Алан отрыл глаза, протянул руку к письму, лежащему на табурете, и безжалостно порвал его.
А вслед за этим , он достал новый лист бумаги, и начал писать снова…
И, сколько раз мне ещё предстоит просыпаться серым, промозглым утром, и сжавшись в комок, кататься по постели,
,рыча от ненависти к самому себе? За то, что не удосужился найти тебя и всё это сказать ещё тогда, тогда, в той жизни.
Да как бы я смог тебя разыскать? Смог бы, если бы только понял вовремя: будущего нет. Будущее—миф, придуманный для самоуспокоения. «Ничего, всё впереди»- так мы врём себе, от трусости, от того, что не хотим признать свою неспособность жить истинной, а не мифической жизнью.
Ну, и вот, подходит время, когда ясно, как божий день: нет никакого будущего. Есть только прошлое.
А раз так… Любовница мне нужна только такая как ты.

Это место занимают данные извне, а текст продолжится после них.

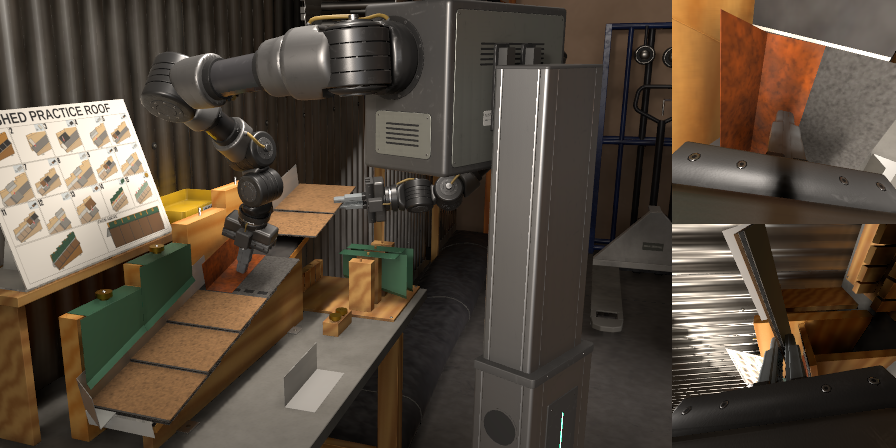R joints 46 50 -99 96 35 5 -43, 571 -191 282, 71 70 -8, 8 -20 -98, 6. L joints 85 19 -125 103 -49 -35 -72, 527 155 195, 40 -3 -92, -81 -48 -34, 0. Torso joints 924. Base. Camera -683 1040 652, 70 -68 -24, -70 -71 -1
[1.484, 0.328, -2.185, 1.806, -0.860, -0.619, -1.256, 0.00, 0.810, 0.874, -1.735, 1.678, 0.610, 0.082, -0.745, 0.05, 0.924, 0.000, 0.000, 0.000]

Почему? Потому что кроме тебя, никто не сможет вызвать во мне истиной, бешеной страсти.
И я рано, или поздно, убью тебя. А ты станешь (непременно станешь!) возвращаться с того света и мстить мне, превращая остаток моей жалкой жизни в чистый кошмар!
Ну, да, всё как ты говоришь...Ты старая, совсем уже не сексуальная, но мне нужна ты и только ты!
И ты доведёшь меня до безумия.
В моей жизни тогда будет всё… Но не будет пустоты!
А я всё-то себя обманывал, делал то, что вообще, к чёртовой бабушке, не нужно.
А нужно? Да просто припасть к твоим холодным, бледным, покрытым сетью склеротических вен, ногам—щекою, губами, глазами. И—оставаться так, до «момента истины», или до прихода этой, ну, которая с косою ходит…
И не знать больше ничего. Не хотеть больше ничего...Не просить. Смешно: кого просить, не тебя же. А больше никого не надо.
Алан по привычке занёс руку: порвать письмо.
Однако, что-то удержало...Надежда, что ли, появилась?